Myanmar pro-army rally defies Rakhine outcry

By AFP
30 October 2017
Myanmar pro-army rally defies Rakhine outcry
Photo: Thura/Mizzima

Military songs rang out across downtown Yangon Sunday as thousands rallied in defence of Myanmar's army, an institution accused by the global community of driving Rohingya Muslims from the country.
More than 600,000 Rohingya have fled western Rakhine state to Bangladesh since late August when raids by terrorists from the minority group were met with ruthless army "clearance operations".
But inside Myanmar support for the army has surged -- an unlikely turnaround for a once feared and hated institution that ruled for 50 years and whose lawmakers lost heavily in 2015 polls.
Those elections sent Aung San Suu Kyi's pro-democracy party into power, but the Rohingya crisis has put her government on the backfoot.
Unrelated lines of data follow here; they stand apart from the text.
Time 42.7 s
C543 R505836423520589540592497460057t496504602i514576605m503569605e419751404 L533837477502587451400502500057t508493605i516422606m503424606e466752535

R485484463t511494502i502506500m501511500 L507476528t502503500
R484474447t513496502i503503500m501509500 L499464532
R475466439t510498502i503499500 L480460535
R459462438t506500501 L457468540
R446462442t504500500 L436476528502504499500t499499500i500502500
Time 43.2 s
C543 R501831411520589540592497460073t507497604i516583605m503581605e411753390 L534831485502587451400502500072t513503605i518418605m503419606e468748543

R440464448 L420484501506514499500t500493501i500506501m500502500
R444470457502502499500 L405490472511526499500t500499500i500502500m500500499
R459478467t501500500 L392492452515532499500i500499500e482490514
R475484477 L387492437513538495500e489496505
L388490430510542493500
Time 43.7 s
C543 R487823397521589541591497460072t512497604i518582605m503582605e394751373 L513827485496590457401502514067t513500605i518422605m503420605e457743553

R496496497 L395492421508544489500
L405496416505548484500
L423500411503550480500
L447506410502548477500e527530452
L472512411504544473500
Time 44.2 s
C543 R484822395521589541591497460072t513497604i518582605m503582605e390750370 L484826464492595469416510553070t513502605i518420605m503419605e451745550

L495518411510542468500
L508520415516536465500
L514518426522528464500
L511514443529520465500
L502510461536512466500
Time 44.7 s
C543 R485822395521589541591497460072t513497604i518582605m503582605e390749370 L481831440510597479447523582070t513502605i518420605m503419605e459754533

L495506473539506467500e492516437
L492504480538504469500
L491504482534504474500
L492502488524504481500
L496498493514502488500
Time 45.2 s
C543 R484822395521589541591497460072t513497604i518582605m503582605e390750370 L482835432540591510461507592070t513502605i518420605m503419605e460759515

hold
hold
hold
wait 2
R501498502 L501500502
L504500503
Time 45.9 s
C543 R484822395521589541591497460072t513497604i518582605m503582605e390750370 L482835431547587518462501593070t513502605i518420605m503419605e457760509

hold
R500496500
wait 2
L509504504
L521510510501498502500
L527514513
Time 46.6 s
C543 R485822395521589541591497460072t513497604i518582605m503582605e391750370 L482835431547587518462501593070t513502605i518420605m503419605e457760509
Demonstrators carried banners lauding Commander-in-Chief Min Aung Hlaing and rebuking the international community for "pressuring the Tatmadaw" -- as Myanmar's army is known.
"The Tatmadaw is essential for the country, it protects our ethnic groups, races and religion," Nan Aye Aye Kyi, 54, told AFP as the rally snaked through Yangon to the iconic Sule Pagoda.
The Rohingya are not recognised as one of Myanmar's patchwork of ethnic groups.
Kyaw Than, 64, a retired sergeant who served in the army for 41 years said the Tatmadaw "is protecting the whole country", adding allegations of murder, rape and arson against the Rohingya were "not true".